Abandonnés par leurs parents et confiés à des maîtres dont la première identité remarquable est le dénuement matériel, ces apprenants tout en étudiant doivent se battre au quotidien pour chercher leur ration quotidienne. L'épreuve est terrible pour ces jeunes qui ne bénéficient pas d'une scolarisation publique et sont exposés aux multiples déviances que véhicule la rue.

Venus apprendre un savoir spirituel, ces enfants des écoles coraniques transhumantes finissent par être de petits voleurs, des délinquants et pour finir des cibles pour les recruteurs de la secte Boko Haram.

La plupart d'entre eux sont passés maîtres dans l'art de voler les chaussures, les petits objets facilement transportables dans les maisons. On les voit régulièrement être condamnés par les tribunaux et incarcérés dans les prisons de Garoua et de Maroua pour des délits de vol en bande organisée, de consommation de stupéfiant.

Le phénomène qui dans ses manifestations s'assimile à la traite des enfants prend de plus en plus de l'ampleur dans les régions de l’Extrême-Nord et du Nord.

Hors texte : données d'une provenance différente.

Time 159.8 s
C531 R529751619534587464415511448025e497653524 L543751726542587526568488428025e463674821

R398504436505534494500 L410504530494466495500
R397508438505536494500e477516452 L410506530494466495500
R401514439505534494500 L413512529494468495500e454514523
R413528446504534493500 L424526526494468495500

Le Gouverneur de la Région de l’Extrême-Nord, lui-même de confession musulmane, a pris la décision portant fermeture d’un certain nombre d’écoles coraniques et a interdit dans la foulée la mendicité des enfants dans son unité de commandement.  L’école coranique est un phénomène culturel dans ces Régions. Laisser l’école coranique c’est abandonner l’âme de musulman.

Ces enfants sont envoyés dans les rues par des marabouts peu scrupuleux, souvent avec l’assentiment de leur famille.

L’équipe de l’Observateur a pendant 8 mois sillonnée plus d’une centaine d’écoles coraniques et elle a rencontré des maitres pour comprendre le phénomène. Au cours de ces différentes visites, des solutions ont été envisagées pour l’année 2020. Nous pensons travailler de concertation en les Maîtres coraniques et les Lamibés qui sont aussi des chefs religieux dans la communauté musulmane.